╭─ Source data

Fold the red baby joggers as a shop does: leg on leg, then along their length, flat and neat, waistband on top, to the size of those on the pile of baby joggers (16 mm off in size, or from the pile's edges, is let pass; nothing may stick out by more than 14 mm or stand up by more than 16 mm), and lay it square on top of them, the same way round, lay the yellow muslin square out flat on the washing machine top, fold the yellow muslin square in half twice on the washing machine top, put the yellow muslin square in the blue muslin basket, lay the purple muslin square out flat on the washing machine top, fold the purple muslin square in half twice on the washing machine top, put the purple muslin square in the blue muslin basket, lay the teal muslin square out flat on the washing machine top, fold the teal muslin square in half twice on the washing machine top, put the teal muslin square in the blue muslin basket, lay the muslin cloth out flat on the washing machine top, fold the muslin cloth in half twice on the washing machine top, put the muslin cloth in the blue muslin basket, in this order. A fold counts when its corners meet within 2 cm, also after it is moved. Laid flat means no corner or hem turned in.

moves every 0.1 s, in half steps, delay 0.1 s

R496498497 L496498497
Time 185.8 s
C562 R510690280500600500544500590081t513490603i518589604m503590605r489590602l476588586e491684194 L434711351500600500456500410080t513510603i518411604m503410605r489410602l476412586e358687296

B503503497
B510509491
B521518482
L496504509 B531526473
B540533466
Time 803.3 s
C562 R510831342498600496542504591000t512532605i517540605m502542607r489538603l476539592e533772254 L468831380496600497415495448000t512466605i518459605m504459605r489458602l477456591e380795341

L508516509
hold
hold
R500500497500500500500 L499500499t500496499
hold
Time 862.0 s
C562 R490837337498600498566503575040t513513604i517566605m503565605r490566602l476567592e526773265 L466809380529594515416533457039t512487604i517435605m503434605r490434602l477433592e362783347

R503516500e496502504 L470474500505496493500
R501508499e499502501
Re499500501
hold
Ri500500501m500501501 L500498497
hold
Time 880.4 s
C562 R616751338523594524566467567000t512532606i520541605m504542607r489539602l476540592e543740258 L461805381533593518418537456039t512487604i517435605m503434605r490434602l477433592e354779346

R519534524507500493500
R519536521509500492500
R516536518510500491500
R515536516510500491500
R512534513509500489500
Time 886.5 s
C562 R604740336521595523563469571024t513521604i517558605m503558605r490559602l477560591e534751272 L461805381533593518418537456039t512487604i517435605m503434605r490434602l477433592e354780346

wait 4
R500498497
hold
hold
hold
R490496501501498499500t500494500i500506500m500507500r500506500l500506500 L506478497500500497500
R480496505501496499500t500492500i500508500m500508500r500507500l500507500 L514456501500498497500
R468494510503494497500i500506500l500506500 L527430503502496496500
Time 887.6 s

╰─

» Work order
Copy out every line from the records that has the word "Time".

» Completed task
Time 185.8 s
Time 803.3 s
Time 862.0 s
Time 880.4 s
Time 886.5 s
Time 887.6 s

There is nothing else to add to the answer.